LAWS(GJH)-1985-7-2

SAYED YASIN SAYED MOHMAD Vs. BAI CHANI

Decided On July 10, 1985
SAYED YASIN SAYED MOHMAD Appellant
V/S
BAI CHANI Respondents

JUDGEMENT

(1.) The following substantial questions of law have been formulated by the court at the time of admission of this Second Appeal:

(2.) This Second Appeal arises out of a suit filed by the present appellant on the ground that he is a beneficiary under the religious public trust owning the suit land bearing s. no. 494 situated in Katargam Taluka Chorasi Dist. Surat and the suit land is a graveyard and the defendants have no right to destroy the said graveyard. Respondents nos. 1 to 4 are the trustees of the public trust and Respondent No. 5 is the tenant and deemed purchaser of the suit land. The lower appellate court has held that Respondant No. 5 was a tenant of the suit land and on the abolition of the Devasthan Inam he became the deemed purchaser and he had also paid the purchase price fixed under sec. 32G of the Tenancy Act. The trustees had carried the matter in appeal under the Tenancy Act and had failed and thus the right title and interest of the trust in the suit land had become extinguished and therefore the plaintiff who claimed to be a beneficiary under the trust had no right to maintain the suit. The lower appellate court had also held that the suit land was not used for Sandal Uras; that is a clear finding of fact and no question has been raised on this count.

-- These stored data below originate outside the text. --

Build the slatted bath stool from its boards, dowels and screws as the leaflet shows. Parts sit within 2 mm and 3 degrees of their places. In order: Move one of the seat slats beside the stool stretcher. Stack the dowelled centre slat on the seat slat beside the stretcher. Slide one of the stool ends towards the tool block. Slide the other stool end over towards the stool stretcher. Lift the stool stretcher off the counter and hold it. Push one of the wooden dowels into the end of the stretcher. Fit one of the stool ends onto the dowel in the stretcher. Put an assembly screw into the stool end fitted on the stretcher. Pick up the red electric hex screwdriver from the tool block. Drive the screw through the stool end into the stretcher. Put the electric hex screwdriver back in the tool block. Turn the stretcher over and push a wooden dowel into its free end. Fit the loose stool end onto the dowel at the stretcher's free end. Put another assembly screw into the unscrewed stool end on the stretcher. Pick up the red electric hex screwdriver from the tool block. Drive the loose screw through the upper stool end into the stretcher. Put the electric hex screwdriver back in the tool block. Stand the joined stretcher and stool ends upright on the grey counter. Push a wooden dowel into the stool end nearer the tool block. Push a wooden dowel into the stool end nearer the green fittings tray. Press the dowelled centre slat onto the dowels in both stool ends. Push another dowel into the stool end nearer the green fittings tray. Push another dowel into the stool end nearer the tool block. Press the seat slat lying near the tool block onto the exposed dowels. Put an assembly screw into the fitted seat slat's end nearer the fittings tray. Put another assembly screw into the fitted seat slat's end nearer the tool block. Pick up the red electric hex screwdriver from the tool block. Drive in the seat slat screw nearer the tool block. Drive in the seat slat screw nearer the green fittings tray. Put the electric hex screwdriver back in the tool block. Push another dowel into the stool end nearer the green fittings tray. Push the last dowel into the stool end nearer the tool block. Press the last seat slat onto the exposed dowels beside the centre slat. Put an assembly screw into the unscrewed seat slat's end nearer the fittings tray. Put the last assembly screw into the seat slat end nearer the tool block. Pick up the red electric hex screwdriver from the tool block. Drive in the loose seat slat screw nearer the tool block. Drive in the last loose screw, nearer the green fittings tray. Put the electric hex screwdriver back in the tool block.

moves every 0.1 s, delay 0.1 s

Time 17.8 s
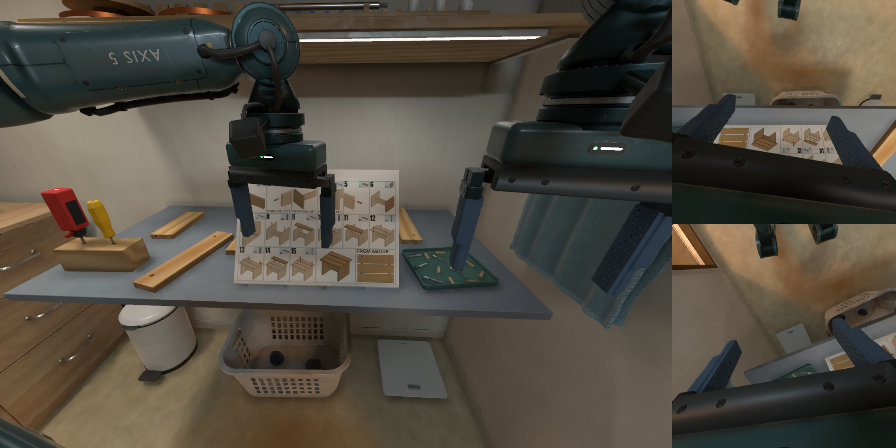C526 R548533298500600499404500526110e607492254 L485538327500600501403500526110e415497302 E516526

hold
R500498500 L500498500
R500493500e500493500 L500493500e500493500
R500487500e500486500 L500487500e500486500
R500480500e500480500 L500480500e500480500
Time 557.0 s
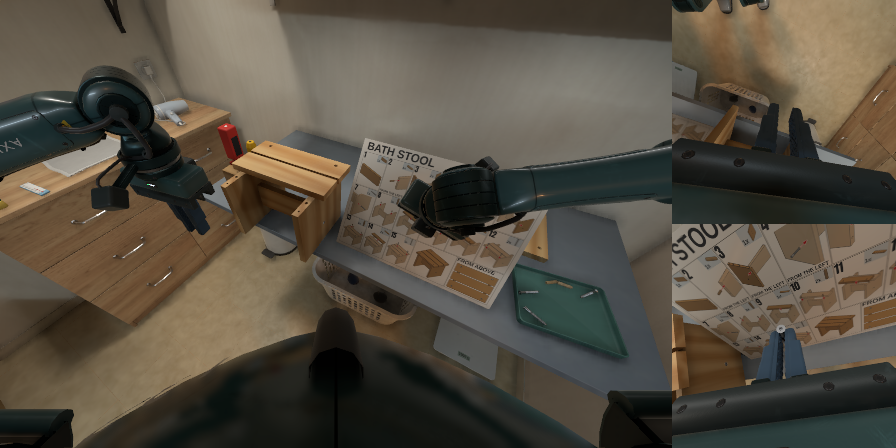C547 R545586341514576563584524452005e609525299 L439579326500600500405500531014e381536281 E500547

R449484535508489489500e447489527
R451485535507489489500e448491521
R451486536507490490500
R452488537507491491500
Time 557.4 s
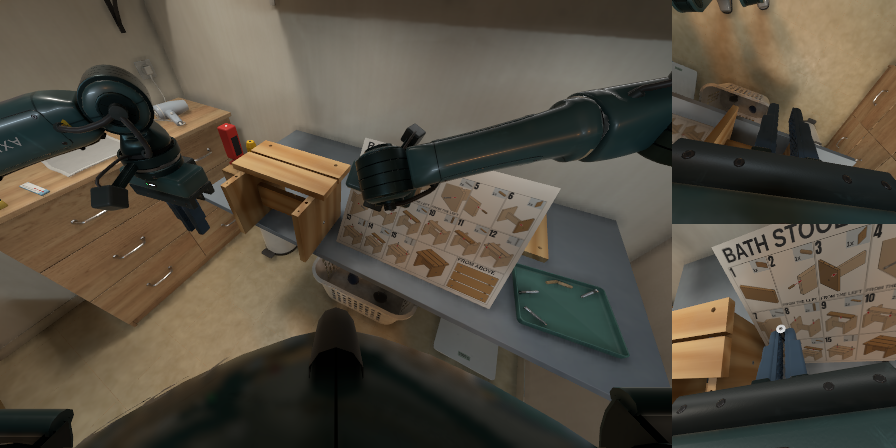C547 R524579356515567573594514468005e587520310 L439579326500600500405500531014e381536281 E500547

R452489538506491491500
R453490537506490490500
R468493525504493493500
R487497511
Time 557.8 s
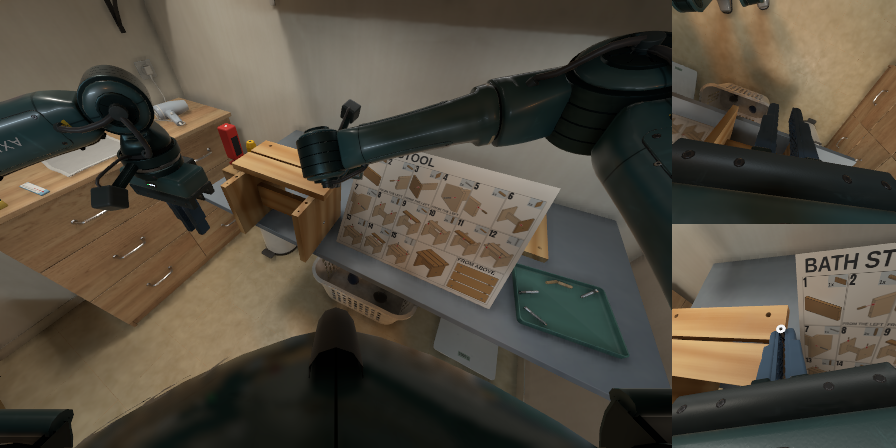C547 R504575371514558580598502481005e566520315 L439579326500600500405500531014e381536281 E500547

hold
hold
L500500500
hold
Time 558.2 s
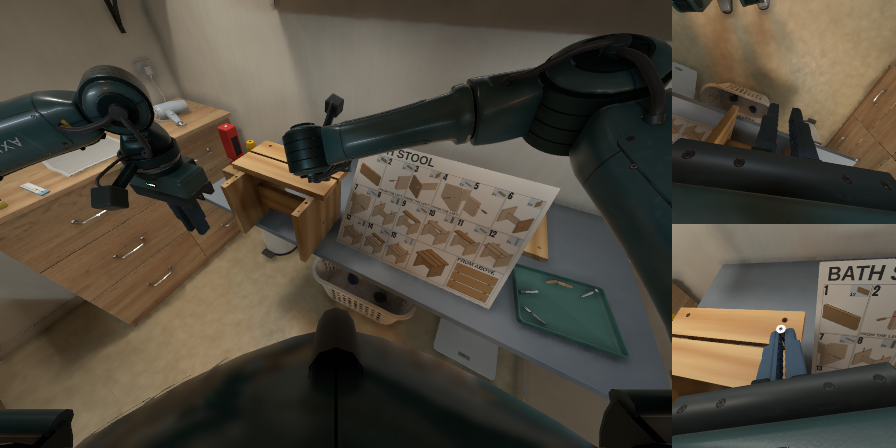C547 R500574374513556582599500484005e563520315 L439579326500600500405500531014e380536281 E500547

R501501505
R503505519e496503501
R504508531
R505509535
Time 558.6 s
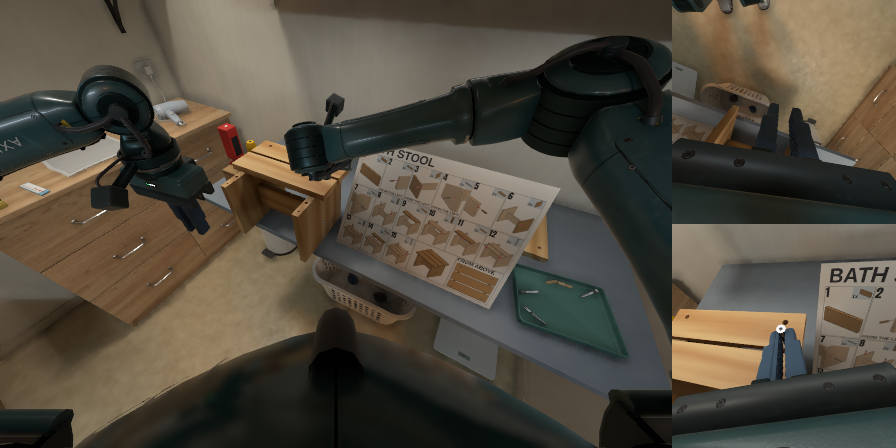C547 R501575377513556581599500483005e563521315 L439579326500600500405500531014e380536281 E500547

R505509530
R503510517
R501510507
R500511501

(3.) The first question of Jaw raised is based on sec. 43C of the Bombay Tenancy and Agricultural Lands Act which provides that nothing in secs. 32 to 33 (both inclusive) and 43 shall apply to lands in the areas which on the elate of the coming into force of the Amending Act 1955 are within the limits of a municipal corporation constituted under the Bombay Provincial Municipal Corporations Act 1949 On the basis of this provision the learned counsel for the appellant has submitted that since Katargam is within the limits of the Municipal Corporation of Surat the provisions of secs. 32 to 32R are not applicable and therefore the decisions and orders of the tenancy authorities are illegal and without jurisdiction. This argument suffers from several fundamental fallacies and is without any factual basis. Even though these questions are being raised for the first time in Second Appeal no attempt has been made to provided factual data and the relevant dates. The learned counsel for the appellant has submitted that Surat Municipal Corporation had come into existence sometimes in 1968 Assuming that this is so on 1-8-1956 Surat Municipal area was not included within any municipal corporation. It is also not shown that on 1-8-1956 Katargam was within the municipal limits of Surat. In fact it was admitted that prior to inclusion of Katargam in the municipal corporation it was a gram panchayat. On 1-8-1956 Surat was a municipal borough and cl. (c) of sec. 43C also included a municipal borough; but that clause has been deleted by Gujarat Act No. 16 of 1960. Therefore from that time onwards Sec. 43C was not applicable to Surat municipal area and therefore the provisions of sec. 32 to 32R were applicable. This is on assumption that Katargam was included in the municipal area; but there is nothing to show that Katargam was included within the municipal borough of Surat. Since it is not shown that on 1-8-1956 the area of Katargam was within the limits of Surat Municipal Borough or Surat Municipal Corporation there is no scope for any argument whatsoever that proceedings under the Tenancy Act were without jurisdiction.